On 21 December last year, Beijing announced a ban on the export of certain technology for the extraction and separation of rare earth metals, almost exactly two years after the establishment of a state-owned China Rare Earth Group company, an amalgamation of mining and processing concerns and research bodies that is under direct government supervision.

“It's not only about raw materials, but about the entire value chain: from the gallium to the microchip, or from the lithium to the electric vehicle,” says Tobias Gehrke, a senior policy fellow at the European Council on Foreign Relations, a think tank. “And China has been developing this value chains strategy for 15 years,” he told Euronews. “And so that's a big risk.”


Europe and its allies, then, will have to focus on more than just securing supplies of CRMs. “At the end of the day, who needs the raw materials – that's a much bigger question,” Gehrke told Euronews. “China is the main market, because it is the dominant manufacturing power, which builds most of the solar panels, wind turbines and batteries that need raw materials.”

“Even if you are supporting a mine in Namibia,” Gehrke says, referring to the EU’s stated aim of helping develop both mines and processing capacity in the third countries with which it has set up partnerships. Šefčovič stressed during his talk in Washington that Brussels’ intention was not simply to “leave with the raw materials and leave the mess behind”.

“At the end of the day, if there is not enough demand from Europe or other places, this mine would anyway ship to China, because that’s where the demand will be,” Gehrke said. “The important thing is not to see it only as a raw material challenge, but as really a much broader industrial challenge over who produces the technologies of tomorrow,” Gehrke said.

The EU, and US have clearly recognised this. The Biden administration has rolled out its multi-billion-dollar package of incentives and tax breaks for investments in clean energy, from hydrogen production to electric cars. The EU, clearly spooked at the prospect of transatlantic competition, responded with its own Net Zero Industry Act. The twin rivals and allies are nurturing a partnership of their own.

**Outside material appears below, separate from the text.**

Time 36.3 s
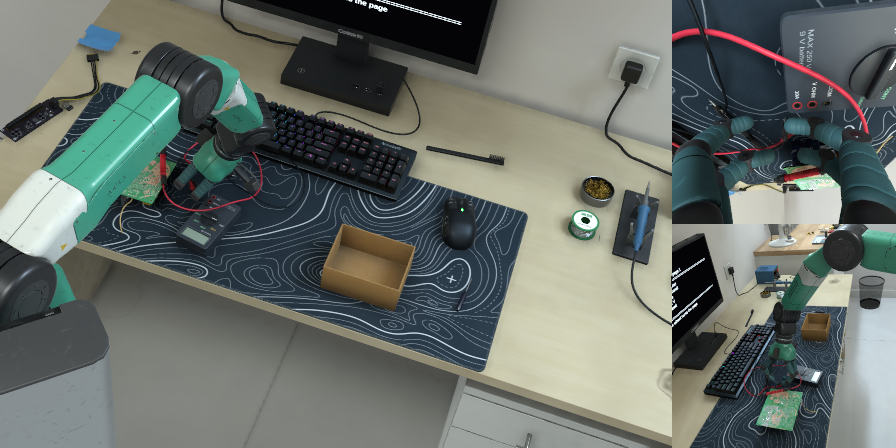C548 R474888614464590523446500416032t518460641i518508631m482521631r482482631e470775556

US Secretary of State Anthony Blinken in Leuven, Belgium, on 5 April for talks on EU-US trade and technology cooperation
US Secretary of State Anthony Blinken in Leuven, Belgium, on 5 April for talks on EU-US trade and technology cooperation© Belgian Presidency of the Council of the European Union / Vlad Vanderkelen

The EU-US Trade and Technology Council (TTC), a cooperation forum established in 2021, met in Leuven on the 4-5 April under the auspices of the Belgian presidency of the EU Council. Washington and Brussels affirmed in a joint statement their “close collaboration on diversifying global critical minerals supply chains”.


They “advanced negotiations” on a bilateral Critical Minerals Agreement to strengthen mutual supply chains, and launched as co-chairs a Mineral Security Partnership (MSP) Forum. Present was Volodymyr Kuzio, Ukraine’s deputy economy minister, along with officials from a few other CRM partnership counties.

The coming years will see a carve-up, hopefully conducted through diplomacy rather than war, of the world’s essential mineral wealth. The US and others are courting Vietnam, which has the second largest reserves of rare earths after China. Greenland is the only one of the EU’s partners so far with significant reserves, though the 1.5 million tonnes of economically viable deposits estimated by the US Geological Survey could well be just the tip of a rapidly melting iceberg.

But the characterisation of critical raw materials and rare earths as ‘the new oil’ may be erroneous in one key respect. Used as a fuel, petroleum is burned only once before persisting as the greenhouse gas carbon dioxide. Critical raw materials, especially the metals, can be recycled – as recognised in the CRMA with its various targets for recycling rates and capacities. Once a certain critical mass is achieved, the need to mine ever increasing quantities of ore – and the volumes involved are tremendous – should, in principle, diminish over time.